I am working through the practical sheet at this link: http://www.statslab.cam.ac.uk/~rds37/teaching/statistical_modelling/Practical6.pdf
In exercise 3, it is stated that to test whether the mother's myopia and father's myopia is equally significant, we must create a new variable
mumORdadMyopic <- (dadMyopic == "Yes") | (mumMyopic == "Yes")
and then fit the model with the variables dadMyopic, mumORdadMyopic. Using the previous exercises as a guide, we'd then perorm
data_1 <- myopic %>% dplyr::select(-compH, -TVHR)
data_2 <- myopic %>% dplyr::select(-compH, -TVHR, -mumMyopic) %>% cbind(mumORdadMyopic))
model_1 <- glm(myopic ~ ., data = data_1, family = binomial)
model_2 <- glm(myopic ~ ., data = data_2, family = binomial)
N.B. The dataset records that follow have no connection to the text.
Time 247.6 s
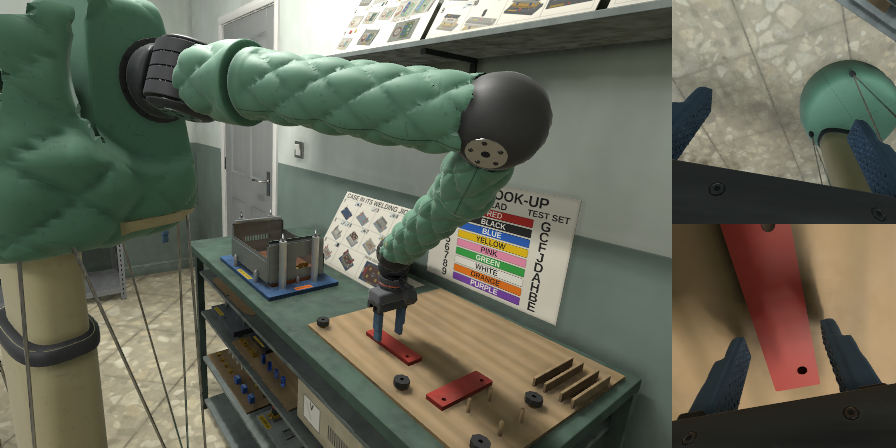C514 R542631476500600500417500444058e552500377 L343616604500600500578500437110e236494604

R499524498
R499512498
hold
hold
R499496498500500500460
anova(model_1, model_2, test = "LR")
My question is this:
With the aim of testing whether mumMyopic and dadMyopic are equally significant variables, why is the above what we want to perform? I would have thought that we would want to fit one model without mumMyopic, and one without dadMyopic, and compare the performance of the models.
newdata_1 <- myopic %>% dplyr::select(-compH, -TVHR, -dadMyopic)
newdata_2 <- myopic %>% dplyr::select(-compH, -TVHR, -mumMyopic)
newmodel_1 <- glm(myopic ~ ., data = newdata_1, family = binomial)
newmodel_2 <- glm(myopic ~ ., data = newdata_2, family = binomial)
anova(newodel_1, newmodel_2, test = "LR")
where if newmodel_1 and newmodel_2 are significantly different (in a statistical sense), we could reject the hypothesis that mumMyopia and dadMyopia have the same predictive power.
Can someone explain why my suggested approach doesn't achieve what I want, and why the exercise's intended approach is the right one?
Thanks!